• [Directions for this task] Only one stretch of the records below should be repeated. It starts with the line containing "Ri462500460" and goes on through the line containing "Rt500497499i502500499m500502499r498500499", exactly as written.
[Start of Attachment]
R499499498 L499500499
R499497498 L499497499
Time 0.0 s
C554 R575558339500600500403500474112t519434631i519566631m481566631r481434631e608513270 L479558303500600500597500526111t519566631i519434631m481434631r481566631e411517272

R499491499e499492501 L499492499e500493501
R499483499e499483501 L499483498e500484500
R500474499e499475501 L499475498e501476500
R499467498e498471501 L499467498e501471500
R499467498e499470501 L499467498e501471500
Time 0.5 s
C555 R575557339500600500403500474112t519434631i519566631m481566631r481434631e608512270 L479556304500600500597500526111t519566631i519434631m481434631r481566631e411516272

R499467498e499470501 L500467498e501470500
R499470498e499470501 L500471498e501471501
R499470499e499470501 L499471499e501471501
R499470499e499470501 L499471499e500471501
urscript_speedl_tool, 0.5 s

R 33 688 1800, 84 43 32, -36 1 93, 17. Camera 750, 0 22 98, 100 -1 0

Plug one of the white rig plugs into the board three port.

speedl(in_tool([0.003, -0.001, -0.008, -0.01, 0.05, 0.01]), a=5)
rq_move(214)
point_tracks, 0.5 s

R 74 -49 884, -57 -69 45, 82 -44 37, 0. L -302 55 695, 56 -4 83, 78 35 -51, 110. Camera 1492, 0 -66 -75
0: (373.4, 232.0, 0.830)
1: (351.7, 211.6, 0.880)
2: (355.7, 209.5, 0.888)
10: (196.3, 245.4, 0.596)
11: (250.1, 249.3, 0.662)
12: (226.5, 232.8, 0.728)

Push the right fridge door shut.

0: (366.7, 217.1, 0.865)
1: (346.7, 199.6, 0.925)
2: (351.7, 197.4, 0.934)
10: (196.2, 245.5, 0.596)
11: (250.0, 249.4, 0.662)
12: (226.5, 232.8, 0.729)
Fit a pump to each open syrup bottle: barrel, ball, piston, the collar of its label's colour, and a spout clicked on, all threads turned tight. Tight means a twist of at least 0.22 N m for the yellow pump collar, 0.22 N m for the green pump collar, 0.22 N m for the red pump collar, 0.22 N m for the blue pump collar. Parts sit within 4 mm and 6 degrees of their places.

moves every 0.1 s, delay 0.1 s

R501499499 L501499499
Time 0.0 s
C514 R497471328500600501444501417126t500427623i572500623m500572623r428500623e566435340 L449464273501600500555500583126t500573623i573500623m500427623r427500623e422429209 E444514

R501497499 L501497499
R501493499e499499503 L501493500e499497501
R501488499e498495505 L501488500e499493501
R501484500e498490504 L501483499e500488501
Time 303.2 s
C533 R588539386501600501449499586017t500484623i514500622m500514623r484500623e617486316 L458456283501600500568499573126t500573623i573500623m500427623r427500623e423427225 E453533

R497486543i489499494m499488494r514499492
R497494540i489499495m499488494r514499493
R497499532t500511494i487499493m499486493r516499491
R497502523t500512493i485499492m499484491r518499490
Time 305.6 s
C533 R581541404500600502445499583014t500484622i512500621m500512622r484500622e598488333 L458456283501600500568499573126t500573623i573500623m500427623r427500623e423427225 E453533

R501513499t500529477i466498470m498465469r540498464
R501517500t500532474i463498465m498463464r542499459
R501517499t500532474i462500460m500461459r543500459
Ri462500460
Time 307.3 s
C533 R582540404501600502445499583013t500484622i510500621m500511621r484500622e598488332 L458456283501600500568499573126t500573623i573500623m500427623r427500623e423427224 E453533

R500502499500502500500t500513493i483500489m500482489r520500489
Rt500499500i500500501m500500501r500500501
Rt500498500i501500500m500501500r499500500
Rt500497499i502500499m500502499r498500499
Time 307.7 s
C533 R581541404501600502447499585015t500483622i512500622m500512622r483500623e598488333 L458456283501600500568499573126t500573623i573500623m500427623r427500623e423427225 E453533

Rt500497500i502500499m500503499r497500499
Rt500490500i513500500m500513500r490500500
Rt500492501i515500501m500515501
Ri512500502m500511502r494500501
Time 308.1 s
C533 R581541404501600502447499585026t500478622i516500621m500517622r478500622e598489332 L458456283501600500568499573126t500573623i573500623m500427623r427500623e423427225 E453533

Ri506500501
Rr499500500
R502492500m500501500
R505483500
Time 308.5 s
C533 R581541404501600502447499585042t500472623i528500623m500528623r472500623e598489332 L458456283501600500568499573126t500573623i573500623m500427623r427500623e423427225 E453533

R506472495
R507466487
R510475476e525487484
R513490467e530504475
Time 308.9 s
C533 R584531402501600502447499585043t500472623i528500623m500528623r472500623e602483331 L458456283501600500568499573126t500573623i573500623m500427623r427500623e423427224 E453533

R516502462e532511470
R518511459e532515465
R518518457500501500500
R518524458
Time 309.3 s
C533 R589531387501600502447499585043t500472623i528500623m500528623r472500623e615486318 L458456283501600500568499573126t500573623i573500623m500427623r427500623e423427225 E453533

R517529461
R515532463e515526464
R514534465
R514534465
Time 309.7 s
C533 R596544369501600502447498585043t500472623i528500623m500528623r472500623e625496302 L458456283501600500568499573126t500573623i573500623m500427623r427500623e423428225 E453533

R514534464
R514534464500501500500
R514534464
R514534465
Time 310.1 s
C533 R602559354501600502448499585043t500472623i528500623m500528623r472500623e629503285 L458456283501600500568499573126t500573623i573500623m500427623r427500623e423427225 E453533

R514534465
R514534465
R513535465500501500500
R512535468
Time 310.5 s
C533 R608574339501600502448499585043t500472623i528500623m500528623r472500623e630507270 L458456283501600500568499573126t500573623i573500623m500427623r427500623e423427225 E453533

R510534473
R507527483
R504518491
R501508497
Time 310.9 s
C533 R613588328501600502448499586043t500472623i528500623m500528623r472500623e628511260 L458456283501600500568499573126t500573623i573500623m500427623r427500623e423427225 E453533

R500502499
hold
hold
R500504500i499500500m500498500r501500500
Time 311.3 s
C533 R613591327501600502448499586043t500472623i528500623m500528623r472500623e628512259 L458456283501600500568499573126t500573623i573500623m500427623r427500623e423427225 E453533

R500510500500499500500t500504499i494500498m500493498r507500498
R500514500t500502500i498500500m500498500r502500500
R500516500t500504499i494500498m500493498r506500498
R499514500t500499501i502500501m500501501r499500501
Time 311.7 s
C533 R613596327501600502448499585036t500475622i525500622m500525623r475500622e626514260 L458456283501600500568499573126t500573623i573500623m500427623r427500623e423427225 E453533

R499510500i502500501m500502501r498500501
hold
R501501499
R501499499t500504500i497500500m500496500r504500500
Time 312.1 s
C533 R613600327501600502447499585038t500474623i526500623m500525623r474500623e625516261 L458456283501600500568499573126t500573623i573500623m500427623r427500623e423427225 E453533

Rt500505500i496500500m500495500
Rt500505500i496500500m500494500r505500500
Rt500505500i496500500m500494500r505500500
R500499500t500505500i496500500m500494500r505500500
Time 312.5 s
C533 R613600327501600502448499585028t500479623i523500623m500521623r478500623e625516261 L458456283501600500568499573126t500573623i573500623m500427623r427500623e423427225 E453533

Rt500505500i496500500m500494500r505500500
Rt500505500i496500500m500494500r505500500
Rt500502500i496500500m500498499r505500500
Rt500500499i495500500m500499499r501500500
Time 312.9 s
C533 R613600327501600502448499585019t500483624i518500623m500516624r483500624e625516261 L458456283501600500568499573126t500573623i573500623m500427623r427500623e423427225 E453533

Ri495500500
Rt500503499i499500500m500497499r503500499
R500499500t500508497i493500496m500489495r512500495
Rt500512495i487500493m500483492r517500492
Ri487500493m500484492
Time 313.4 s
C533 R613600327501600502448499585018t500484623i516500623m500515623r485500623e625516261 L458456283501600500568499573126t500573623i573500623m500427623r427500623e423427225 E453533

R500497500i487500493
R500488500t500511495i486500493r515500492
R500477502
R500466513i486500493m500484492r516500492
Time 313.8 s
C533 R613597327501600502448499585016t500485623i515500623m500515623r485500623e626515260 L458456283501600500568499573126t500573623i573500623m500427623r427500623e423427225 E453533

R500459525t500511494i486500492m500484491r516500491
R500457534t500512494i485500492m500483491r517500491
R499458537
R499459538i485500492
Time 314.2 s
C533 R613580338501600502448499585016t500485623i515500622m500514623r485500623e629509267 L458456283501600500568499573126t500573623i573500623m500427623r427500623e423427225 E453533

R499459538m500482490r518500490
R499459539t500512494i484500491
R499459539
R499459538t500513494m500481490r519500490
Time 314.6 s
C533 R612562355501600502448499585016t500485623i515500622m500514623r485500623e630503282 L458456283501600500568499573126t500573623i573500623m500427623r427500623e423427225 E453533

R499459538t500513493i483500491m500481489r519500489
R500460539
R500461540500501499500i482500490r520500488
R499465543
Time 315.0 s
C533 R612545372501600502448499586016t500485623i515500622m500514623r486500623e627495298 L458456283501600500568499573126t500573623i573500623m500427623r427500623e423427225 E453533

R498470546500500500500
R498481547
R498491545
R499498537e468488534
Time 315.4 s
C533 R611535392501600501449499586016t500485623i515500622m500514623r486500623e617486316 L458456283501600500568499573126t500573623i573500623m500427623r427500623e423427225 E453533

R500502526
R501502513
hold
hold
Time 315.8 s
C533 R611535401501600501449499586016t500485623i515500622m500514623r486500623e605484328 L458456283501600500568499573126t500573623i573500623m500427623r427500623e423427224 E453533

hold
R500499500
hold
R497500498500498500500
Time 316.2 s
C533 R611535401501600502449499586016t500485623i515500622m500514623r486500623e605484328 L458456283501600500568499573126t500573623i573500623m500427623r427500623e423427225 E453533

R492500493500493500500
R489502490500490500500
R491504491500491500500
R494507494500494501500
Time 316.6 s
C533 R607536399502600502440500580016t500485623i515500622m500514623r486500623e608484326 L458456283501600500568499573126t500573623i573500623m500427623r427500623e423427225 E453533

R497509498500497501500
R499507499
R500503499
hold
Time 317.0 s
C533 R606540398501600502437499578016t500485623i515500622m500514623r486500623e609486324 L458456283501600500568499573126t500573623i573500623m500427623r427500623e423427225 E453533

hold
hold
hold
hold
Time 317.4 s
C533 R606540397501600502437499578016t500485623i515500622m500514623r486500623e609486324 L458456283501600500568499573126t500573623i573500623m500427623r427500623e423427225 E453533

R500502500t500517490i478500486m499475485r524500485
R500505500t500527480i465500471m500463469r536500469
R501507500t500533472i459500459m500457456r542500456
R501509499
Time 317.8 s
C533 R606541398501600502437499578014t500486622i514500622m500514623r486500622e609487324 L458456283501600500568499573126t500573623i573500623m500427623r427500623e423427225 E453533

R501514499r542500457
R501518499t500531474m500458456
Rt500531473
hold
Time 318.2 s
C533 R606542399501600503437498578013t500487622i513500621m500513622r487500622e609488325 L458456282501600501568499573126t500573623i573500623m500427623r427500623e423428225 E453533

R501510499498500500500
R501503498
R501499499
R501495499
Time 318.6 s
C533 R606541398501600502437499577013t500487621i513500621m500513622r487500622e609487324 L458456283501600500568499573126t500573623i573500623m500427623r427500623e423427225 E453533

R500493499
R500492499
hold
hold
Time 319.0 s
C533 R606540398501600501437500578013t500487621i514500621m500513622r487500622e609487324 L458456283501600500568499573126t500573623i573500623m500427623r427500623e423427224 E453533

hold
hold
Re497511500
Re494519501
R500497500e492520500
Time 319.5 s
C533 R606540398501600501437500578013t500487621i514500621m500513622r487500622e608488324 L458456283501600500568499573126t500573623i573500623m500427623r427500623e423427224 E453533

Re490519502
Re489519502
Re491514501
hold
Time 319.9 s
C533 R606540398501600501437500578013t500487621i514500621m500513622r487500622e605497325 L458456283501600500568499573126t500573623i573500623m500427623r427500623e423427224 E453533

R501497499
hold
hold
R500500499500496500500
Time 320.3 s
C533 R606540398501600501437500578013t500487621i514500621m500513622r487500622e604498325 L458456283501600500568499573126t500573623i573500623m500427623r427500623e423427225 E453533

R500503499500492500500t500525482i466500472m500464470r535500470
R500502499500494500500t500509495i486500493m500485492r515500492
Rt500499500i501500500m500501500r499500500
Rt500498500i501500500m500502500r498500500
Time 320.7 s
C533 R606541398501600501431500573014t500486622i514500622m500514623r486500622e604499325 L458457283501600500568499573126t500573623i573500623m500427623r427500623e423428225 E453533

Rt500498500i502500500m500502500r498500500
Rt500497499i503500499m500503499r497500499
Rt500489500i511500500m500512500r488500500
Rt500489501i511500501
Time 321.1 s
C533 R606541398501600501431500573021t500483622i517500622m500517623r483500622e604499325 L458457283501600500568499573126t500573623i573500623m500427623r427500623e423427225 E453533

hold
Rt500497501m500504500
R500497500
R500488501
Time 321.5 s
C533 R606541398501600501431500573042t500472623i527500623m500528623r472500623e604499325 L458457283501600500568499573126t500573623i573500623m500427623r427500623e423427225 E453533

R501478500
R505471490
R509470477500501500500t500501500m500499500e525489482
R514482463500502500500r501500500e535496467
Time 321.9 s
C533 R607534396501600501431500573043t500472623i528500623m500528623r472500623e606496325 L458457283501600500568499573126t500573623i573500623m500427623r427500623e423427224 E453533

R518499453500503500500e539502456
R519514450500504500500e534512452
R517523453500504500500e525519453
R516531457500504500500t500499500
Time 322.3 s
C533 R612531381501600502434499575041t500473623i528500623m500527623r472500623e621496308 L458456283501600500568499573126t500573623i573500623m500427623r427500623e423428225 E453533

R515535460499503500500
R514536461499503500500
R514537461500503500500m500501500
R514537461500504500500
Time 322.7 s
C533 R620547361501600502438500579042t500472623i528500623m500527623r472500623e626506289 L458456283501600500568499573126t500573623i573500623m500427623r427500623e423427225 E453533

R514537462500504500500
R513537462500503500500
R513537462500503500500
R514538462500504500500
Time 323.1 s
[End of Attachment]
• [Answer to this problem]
Ri462500460
Time 307.3 s
C533 R582540404501600502445499583013t500484622i510500621m500511621r484500622e598488332 L458456283501600500568499573126t500573623i573500623m500427623r427500623e423427224 E453533

R500502499500502500500t500513493i483500489m500482489r520500489
Rt500499500i500500501m500500501r500500501
Rt500498500i501500500m500501500r499500500
Rt500497499i502500499m500502499r498500499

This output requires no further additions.